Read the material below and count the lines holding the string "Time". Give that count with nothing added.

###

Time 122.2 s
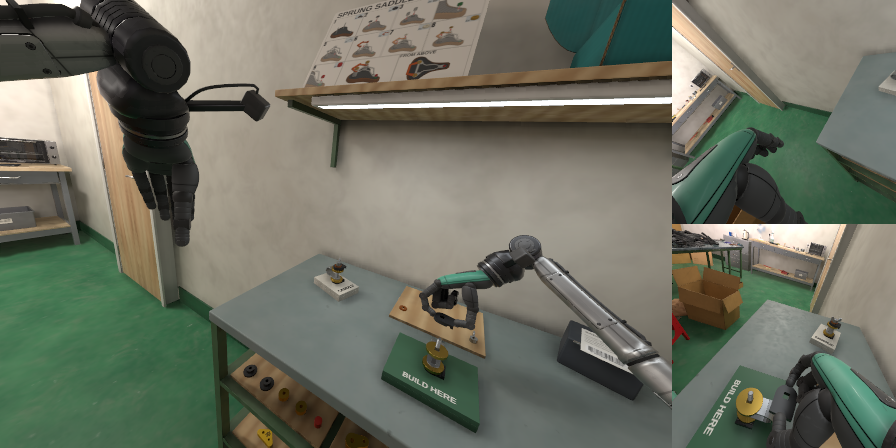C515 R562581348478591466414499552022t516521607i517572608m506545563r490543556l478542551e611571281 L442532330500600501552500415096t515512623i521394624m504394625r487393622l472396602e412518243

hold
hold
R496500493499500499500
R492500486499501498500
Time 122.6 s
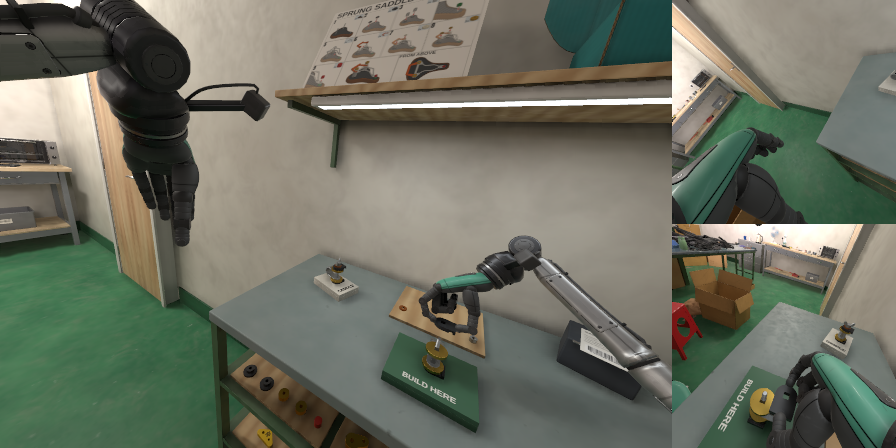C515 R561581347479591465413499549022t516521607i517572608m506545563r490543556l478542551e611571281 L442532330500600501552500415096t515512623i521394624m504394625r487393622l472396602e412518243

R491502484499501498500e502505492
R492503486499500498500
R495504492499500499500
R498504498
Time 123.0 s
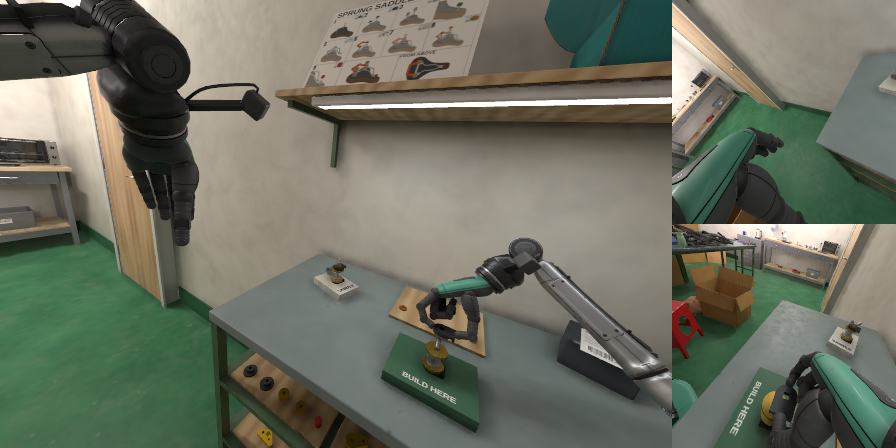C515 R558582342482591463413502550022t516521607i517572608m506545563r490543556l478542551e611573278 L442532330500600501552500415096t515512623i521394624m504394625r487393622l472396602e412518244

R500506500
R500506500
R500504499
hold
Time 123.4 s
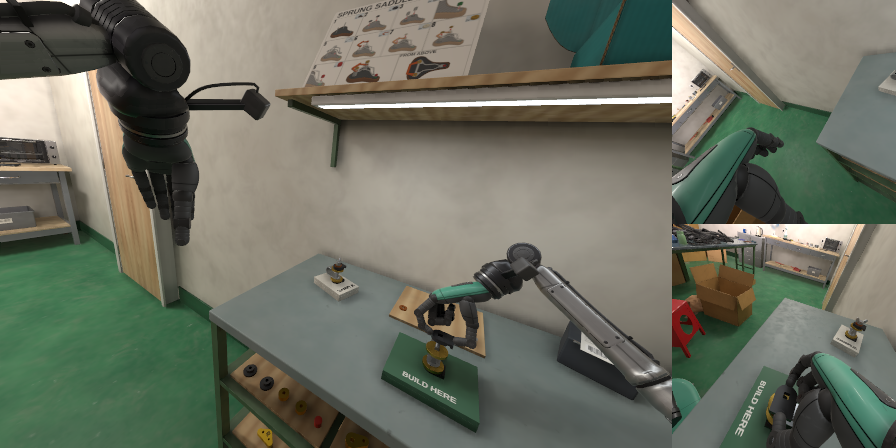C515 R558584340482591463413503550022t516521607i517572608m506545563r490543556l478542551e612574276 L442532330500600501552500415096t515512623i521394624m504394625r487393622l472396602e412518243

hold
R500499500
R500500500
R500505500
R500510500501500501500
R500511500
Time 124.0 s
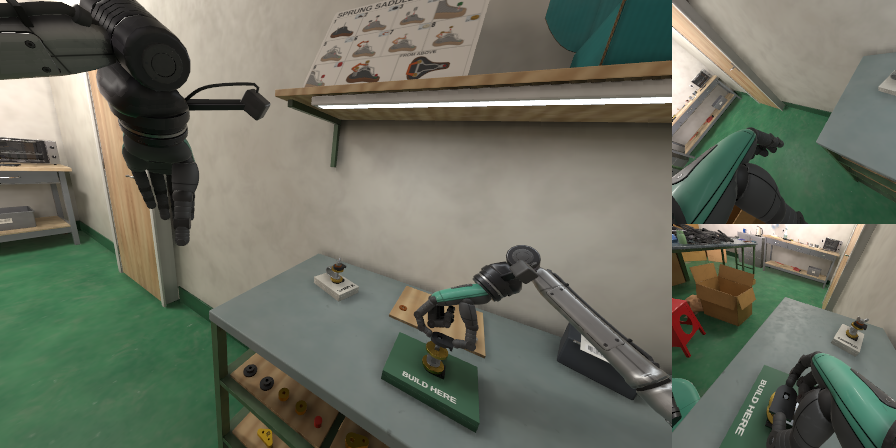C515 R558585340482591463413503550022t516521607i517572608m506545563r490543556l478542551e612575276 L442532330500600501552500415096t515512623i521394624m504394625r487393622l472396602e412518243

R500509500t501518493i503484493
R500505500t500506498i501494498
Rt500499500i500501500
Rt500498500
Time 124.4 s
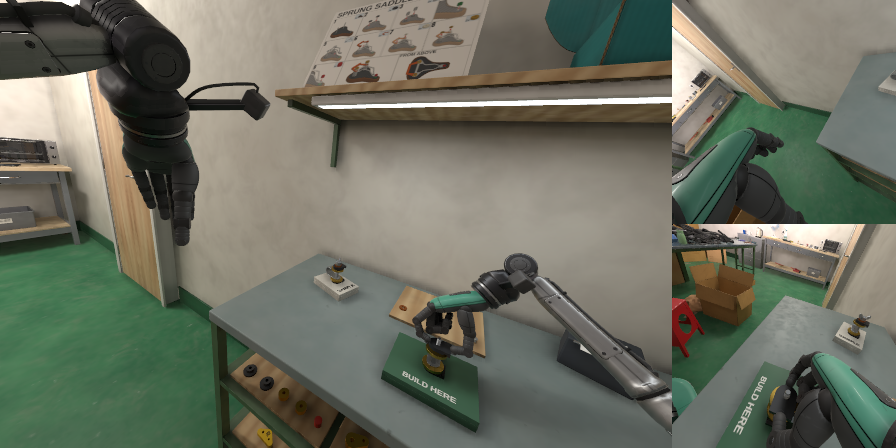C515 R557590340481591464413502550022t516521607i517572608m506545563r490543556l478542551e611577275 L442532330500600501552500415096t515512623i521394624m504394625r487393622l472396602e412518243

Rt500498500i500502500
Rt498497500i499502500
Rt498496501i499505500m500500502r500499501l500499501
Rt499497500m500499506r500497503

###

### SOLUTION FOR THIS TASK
6